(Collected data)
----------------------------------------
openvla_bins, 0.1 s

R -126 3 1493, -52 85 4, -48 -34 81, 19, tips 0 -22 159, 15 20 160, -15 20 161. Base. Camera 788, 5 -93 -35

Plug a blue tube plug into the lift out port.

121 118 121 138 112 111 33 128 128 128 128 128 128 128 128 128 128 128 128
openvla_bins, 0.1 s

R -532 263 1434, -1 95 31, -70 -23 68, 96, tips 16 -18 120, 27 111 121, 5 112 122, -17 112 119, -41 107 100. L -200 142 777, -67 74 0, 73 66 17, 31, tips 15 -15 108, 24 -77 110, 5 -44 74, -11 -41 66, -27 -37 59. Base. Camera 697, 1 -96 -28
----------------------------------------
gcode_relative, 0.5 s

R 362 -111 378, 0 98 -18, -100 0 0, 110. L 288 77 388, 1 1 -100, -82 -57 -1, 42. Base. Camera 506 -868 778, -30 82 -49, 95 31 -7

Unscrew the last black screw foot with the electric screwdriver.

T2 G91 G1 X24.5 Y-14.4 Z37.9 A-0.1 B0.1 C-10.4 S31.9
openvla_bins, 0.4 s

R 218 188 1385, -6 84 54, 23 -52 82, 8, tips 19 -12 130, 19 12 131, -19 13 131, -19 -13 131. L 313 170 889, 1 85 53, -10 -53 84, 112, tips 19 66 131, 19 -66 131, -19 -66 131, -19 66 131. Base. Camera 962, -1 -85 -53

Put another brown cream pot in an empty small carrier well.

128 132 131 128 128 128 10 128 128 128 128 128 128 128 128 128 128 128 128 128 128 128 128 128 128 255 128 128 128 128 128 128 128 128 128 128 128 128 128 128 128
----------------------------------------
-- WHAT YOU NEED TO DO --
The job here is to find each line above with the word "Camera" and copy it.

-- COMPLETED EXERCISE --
R -126 3 1493, -52 85 4, -48 -34 81, 19, tips 0 -22 159, 15 20 160, -15 20 161. Base. Camera 788, 5 -93 -35
R -532 263 1434, -1 95 31, -70 -23 68, 96, tips 16 -18 120, 27 111 121, 5 112 122, -17 112 119, -41 107 100. L -200 142 777, -67 74 0, 73 66 17, 31, tips 15 -15 108, 24 -77 110, 5 -44 74, -11 -41 66, -27 -37 59. Base. Camera 697, 1 -96 -28
R 362 -111 378, 0 98 -18, -100 0 0, 110. L 288 77 388, 1 1 -100, -82 -57 -1, 42. Base. Camera 506 -868 778, -30 82 -49, 95 31 -7
R 218 188 1385, -6 84 54, 23 -52 82, 8, tips 19 -12 130, 19 12 131, -19 13 131, -19 -13 131. L 313 170 889, 1 85 53, -10 -53 84, 112, tips 19 66 131, 19 -66 131, -19 -66 131, -19 66 131. Base. Camera 962, -1 -85 -53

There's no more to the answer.